Key Experimental Results¶
Main Results¶
| Model | Method | AIME24/25 | MATH-500 | Olympiad | Avg. | Gain |
|---|---|---|---|---|---|---|
| Qwen3-1.7B | GRPO | 28.4/22.5 | 83.6 | 48.2 | 48.4 | - |
| Qwen3-1.7B | ICPO | 31.3/26.3 | 86.8 | 56.4 | 52.5 | +4.1 |
| Qwen3-8B | GRPO | 54.8/38.5 | 91.0 | 62.4 | 63.5 | - |
| Qwen3-8B | ICPO | 55.2/43.7 | 92.0 | 65.2 | 65.7 | +2.2 |
| Qwen2.5-Math-7B | LUFFY | - | 87.6 | 57.2 | 50.1 | - |
| Qwen2.5-Math-7B | ICPO† | - | 86.6 | 53.6 | 53.4 | +3.3 vs LUFFY |
Ablation Study¶
| Configuration | Avg.(1.7B) | Avg.(8B) | Description |
|---|---|---|---|
| ICPO (Full) | 51.8 | 65.8 | Complete model |
| - ERRS | 50.6 | 65.0 | Removing rejection sampling reduces performance |
| - IEF (=GRPO) | 48.4 | 63.8 | Removing ICL steering reverts to standard GRPO |
| CoT vs PoT data | 51.8 vs 51.5 | 65.8 vs 65.1 | Robust to expert data types |
Key Findings¶
- ICL-steered trajectories not only improve accuracy but also enhance trajectory diversity (larger edit distance) and distribution quality (higher "flipping" ratio—from incorrect to correct).

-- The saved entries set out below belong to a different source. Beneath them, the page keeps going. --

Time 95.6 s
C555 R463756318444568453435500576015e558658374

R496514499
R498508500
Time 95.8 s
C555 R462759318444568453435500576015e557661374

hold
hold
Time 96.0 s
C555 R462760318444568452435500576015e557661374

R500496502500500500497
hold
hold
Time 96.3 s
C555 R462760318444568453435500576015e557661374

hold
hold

- ICPO maintains higher policy entropy during training, reflecting broader policy support and more thorough exploration.
- ICPO is robust to the choice of expert data—consistent gains are observed even when using cross-domain data in Program-of-Thought (PoT) format.

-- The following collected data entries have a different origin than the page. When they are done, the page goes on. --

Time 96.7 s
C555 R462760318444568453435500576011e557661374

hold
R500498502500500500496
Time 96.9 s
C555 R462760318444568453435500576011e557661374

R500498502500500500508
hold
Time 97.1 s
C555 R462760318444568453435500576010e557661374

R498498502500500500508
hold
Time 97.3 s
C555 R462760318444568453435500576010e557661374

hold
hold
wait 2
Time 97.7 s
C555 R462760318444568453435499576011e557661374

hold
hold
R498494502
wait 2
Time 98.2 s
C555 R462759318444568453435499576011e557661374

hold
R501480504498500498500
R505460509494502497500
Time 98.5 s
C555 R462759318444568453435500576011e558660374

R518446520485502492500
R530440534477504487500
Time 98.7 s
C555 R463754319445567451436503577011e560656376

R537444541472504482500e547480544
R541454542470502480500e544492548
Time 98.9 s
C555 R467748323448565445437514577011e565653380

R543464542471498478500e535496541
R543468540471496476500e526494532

- The ICPO† variant with reward shaping performs better on OOD benchmarks, indicating that annealing strategies aid generalization.
Highlights & Insights¶
- Theoretical perspective of ICL as Implicit Expert Forcing: Anchoring ICL hypothesis class decomposition to Expert Forcing provides an elegant theoretical explanation.
- Zero additional model dependency: Unlike LUFFY, ICPO requires no external stronger models, only existing datasets as ICL demonstrations.
- Plug-and-play framework design: Replacing expert data allows flexible control over target policy distributions, offering high scalability.
- Visualization of training dynamics: Reward and entropy curves clearly demonstrate ICPO's advantages over GRPO.
Limitations & Future Work¶
- Experiments primarily focused on mathematical reasoning; cross-domain generalization (e.g., code generation, common sense reasoning) requires further verification.
- The quality of ICL steering depends on the quality of demonstrations, which may have limited effects on extremely difficult problems.
- Each prompt uses only 1 off-policy trajectory (7+1 configuration); more flexible ratio strategies are worth exploring.
- Future work could combine ICPO with other exploration enhancement techniques such as temperature tuning or replay buffers.
Related Work & Insights¶
- vs LUFFY: LUFFY requires reasoning trajectories from stronger LRMs as off-policy samples. ICPO replaces external models with ICL, outperforming LUFFY by +3.3 on Qwen2.5-Math-7B.
- vs GRPO + Extra Rollouts: Simply increasing rollout numbers shows limited effect; ICPO's ICL steering provides more effective exploration signals.
- vs ReLIFT: ReLIFT alternates between RL and SFT, introducing training instability. ICPO unifies SFT signals and RL optimization within a single framework.
Rating¶
- Novelty: ⭐⭐⭐⭐ Reinterpreting ICL as implicit expert forcing and integrating it into RLVR is a novel approach.
- Experimental Thoroughness: ⭐⭐⭐⭐ Comprehensive evaluation across multiple models and benchmarks, including ablation, expert data analysis, and training dynamics.
- Writing Quality: ⭐⭐⭐⭐ Clear framework, complete derivations, and strong coupling between theoretical motivation and experimental validation.
- Value: ⭐⭐⭐⭐ Provides a low-cost exploration enhancement paradigm for RLVR, offering practical value for LRM post-training.